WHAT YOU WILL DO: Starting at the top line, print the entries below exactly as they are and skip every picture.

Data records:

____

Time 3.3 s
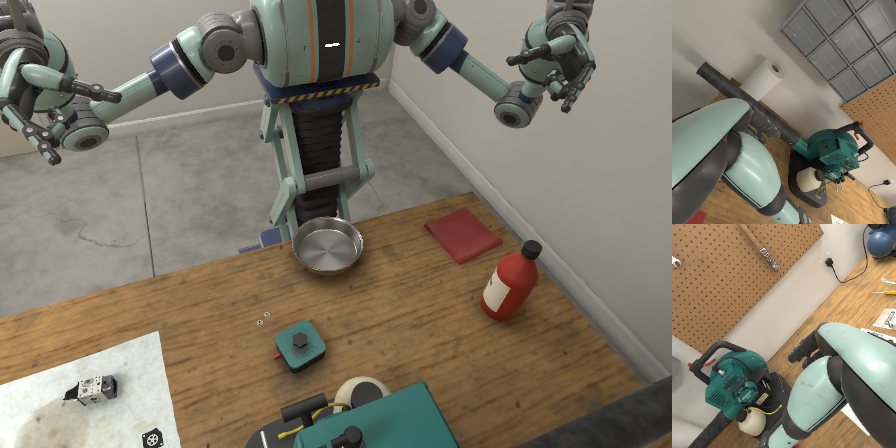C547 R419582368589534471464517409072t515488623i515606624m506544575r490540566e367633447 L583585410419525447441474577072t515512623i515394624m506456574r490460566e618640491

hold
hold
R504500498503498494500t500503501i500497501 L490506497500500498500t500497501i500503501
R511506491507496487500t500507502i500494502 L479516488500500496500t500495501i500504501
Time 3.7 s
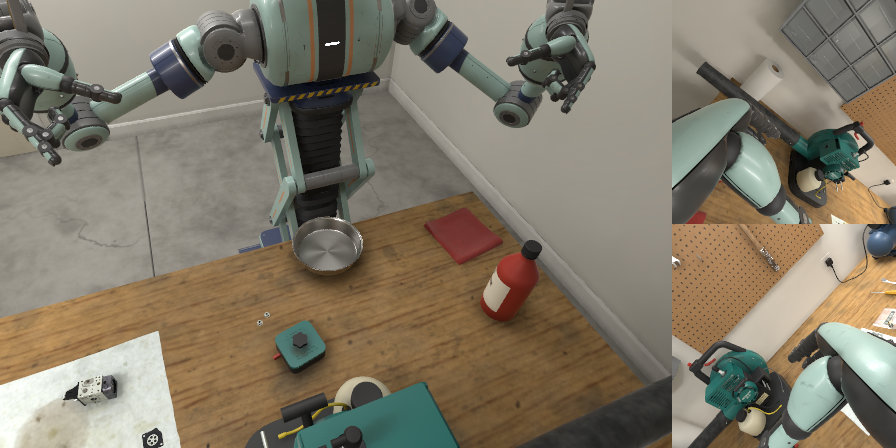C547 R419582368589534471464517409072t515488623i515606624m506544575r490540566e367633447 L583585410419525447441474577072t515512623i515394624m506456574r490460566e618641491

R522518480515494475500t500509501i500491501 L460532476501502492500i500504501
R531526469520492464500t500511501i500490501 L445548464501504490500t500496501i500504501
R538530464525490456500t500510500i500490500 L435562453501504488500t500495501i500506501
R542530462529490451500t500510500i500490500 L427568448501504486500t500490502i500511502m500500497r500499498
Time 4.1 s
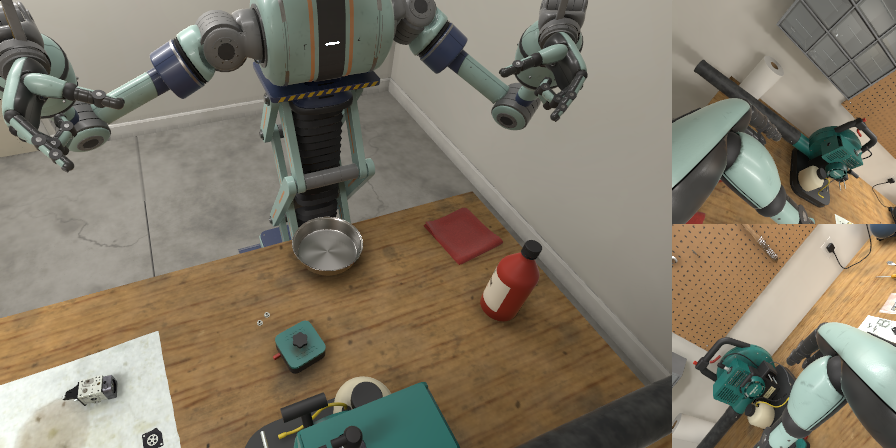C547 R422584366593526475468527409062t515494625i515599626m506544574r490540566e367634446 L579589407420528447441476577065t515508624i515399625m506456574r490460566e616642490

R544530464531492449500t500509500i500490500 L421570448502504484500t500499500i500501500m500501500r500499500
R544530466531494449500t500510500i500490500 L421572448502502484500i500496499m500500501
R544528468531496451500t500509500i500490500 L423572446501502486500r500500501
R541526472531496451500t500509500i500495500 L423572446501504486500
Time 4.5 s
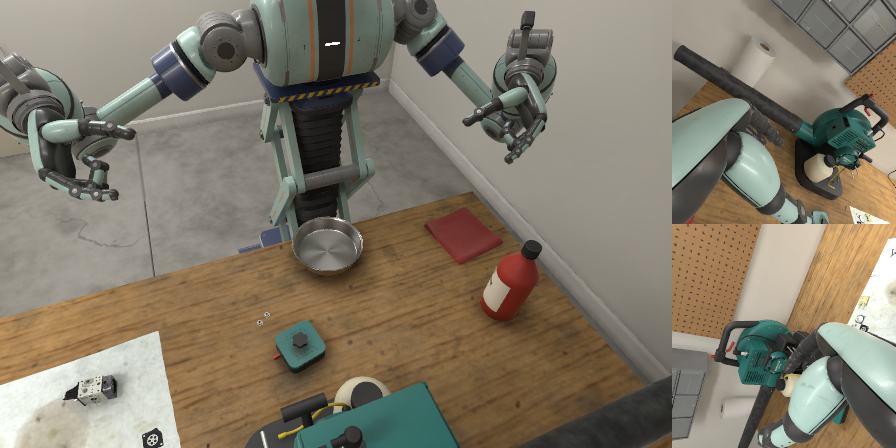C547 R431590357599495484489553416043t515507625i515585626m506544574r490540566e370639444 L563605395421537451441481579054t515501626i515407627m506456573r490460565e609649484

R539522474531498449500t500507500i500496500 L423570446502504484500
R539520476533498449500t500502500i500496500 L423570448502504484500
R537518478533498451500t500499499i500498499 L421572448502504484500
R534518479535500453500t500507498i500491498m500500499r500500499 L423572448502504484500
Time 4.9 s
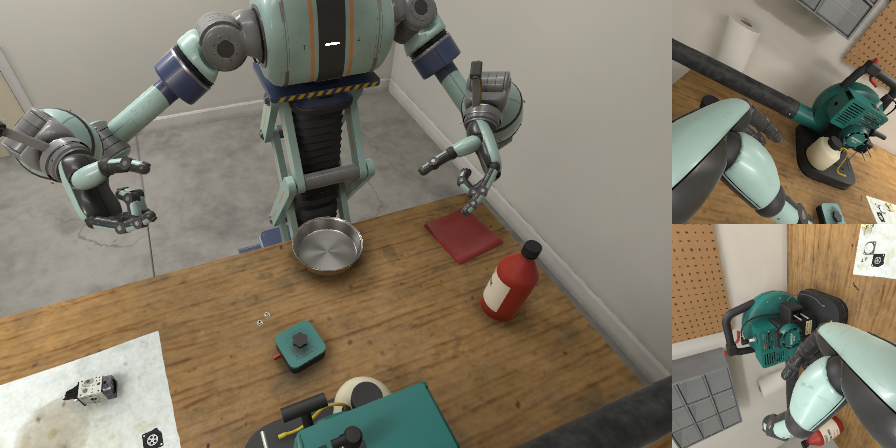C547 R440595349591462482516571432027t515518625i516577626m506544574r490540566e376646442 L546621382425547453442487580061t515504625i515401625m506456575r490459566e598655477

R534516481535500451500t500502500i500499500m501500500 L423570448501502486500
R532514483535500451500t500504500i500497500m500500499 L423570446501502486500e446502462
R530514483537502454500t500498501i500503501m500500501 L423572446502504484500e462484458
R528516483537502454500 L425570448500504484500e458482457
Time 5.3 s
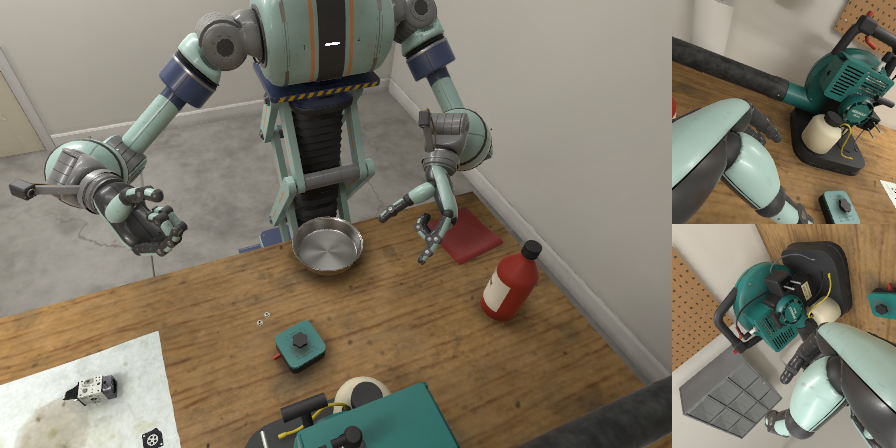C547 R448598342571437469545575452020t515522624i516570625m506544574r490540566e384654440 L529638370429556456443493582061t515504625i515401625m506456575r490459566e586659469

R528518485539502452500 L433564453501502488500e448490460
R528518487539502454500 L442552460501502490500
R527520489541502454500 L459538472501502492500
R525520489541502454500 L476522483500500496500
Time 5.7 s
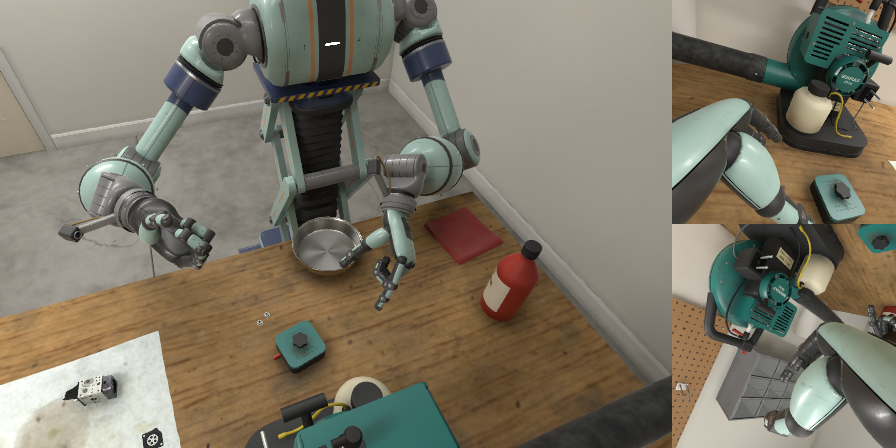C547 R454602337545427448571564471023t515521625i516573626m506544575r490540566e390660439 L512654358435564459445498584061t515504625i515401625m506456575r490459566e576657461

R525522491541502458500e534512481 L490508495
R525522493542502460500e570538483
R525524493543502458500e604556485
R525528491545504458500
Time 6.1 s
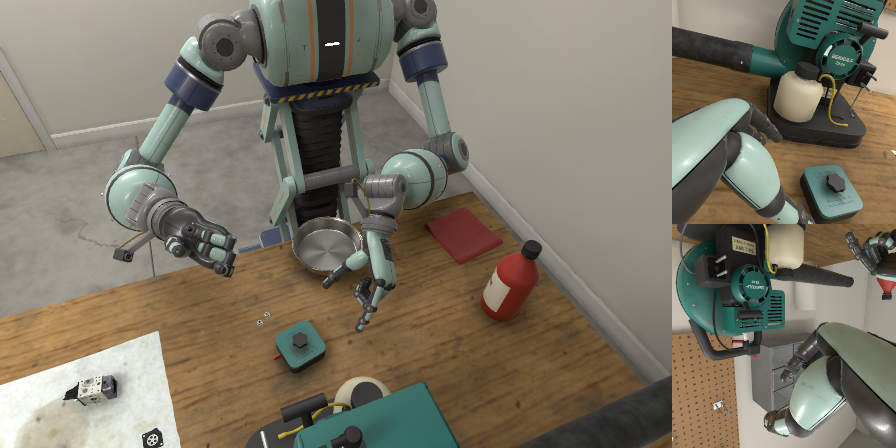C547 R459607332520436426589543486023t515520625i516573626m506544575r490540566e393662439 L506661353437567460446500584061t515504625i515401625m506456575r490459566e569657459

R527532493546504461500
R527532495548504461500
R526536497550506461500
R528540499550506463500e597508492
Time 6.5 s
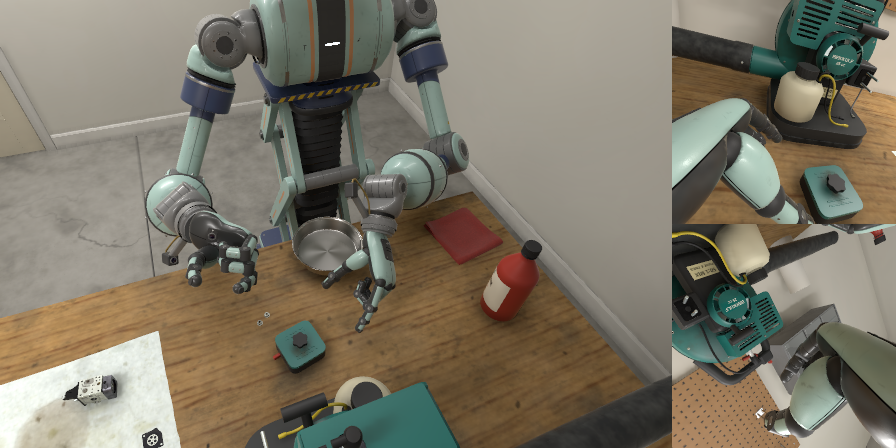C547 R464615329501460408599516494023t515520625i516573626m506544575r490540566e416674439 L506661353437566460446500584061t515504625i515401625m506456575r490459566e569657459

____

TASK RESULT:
Time 3.3 s
C547 R419582368589534471464517409072t515488623i515606624m506544575r490540566e367633447 L583585410419525447441474577072t515512623i515394624m506456574r490460566e618640491

hold
hold
R504500498503498494500t500503501i500497501 L490506497500500498500t500497501i500503501
R511506491507496487500t500507502i500494502 L479516488500500496500t500495501i500504501
Time 3.7 s
C547 R419582368589534471464517409072t515488623i515606624m506544575r490540566e367633447 L583585410419525447441474577072t515512623i515394624m506456574r490460566e618641491

R522518480515494475500t500509501i500491501 L460532476501502492500i500504501
R531526469520492464500t500511501i500490501 L445548464501504490500t500496501i500504501
R538530464525490456500t500510500i500490500 L435562453501504488500t500495501i500506501
R542530462529490451500t500510500i500490500 L427568448501504486500t500490502i500511502m500500497r500499498
Time 4.1 s
C547 R422584366593526475468527409062t515494625i515599626m506544574r490540566e367634446 L579589407420528447441476577065t515508624i515399625m506456574r490460566e616642490

R544530464531492449500t500509500i500490500 L421570448502504484500t500499500i500501500m500501500r500499500
R544530466531494449500t500510500i500490500 L421572448502502484500i500496499m500500501
R544528468531496451500t500509500i500490500 L423572446501502486500r500500501
R541526472531496451500t500509500i500495500 L423572446501504486500
Time 4.5 s
C547 R431590357599495484489553416043t515507625i515585626m506544574r490540566e370639444 L563605395421537451441481579054t515501626i515407627m506456573r490460565e609649484

R539522474531498449500t500507500i500496500 L423570446502504484500
R539520476533498449500t500502500i500496500 L423570448502504484500
R537518478533498451500t500499499i500498499 L421572448502504484500
R534518479535500453500t500507498i500491498m500500499r500500499 L423572448502504484500
Time 4.9 s
C547 R440595349591462482516571432027t515518625i516577626m506544574r490540566e376646442 L546621382425547453442487580061t515504625i515401625m506456575r490459566e598655477

R534516481535500451500t500502500i500499500m501500500 L423570448501502486500
R532514483535500451500t500504500i500497500m500500499 L423570446501502486500e446502462
R530514483537502454500t500498501i500503501m500500501 L423572446502504484500e462484458
R528516483537502454500 L425570448500504484500e458482457
Time 5.3 s
C547 R448598342571437469545575452020t515522624i516570625m506544574r490540566e384654440 L529638370429556456443493582061t515504625i515401625m506456575r490459566e586659469

R528518485539502452500 L433564453501502488500e448490460
R528518487539502454500 L442552460501502490500
R527520489541502454500 L459538472501502492500
R525520489541502454500 L476522483500500496500
Time 5.7 s
C547 R454602337545427448571564471023t515521625i516573626m506544575r490540566e390660439 L512654358435564459445498584061t515504625i515401625m506456575r490459566e576657461

R525522491541502458500e534512481 L490508495
R525522493542502460500e570538483
R525524493543502458500e604556485
R525528491545504458500
Time 6.1 s
C547 R459607332520436426589543486023t515520625i516573626m506544575r490540566e393662439 L506661353437567460446500584061t515504625i515401625m506456575r490459566e569657459

R527532493546504461500
R527532495548504461500
R526536497550506461500
R528540499550506463500e597508492
Time 6.5 s
C547 R464615329501460408599516494023t515520625i516573626m506544575r490540566e416674439 L506661353437566460446500584061t515504625i515401625m506456575r490459566e569657459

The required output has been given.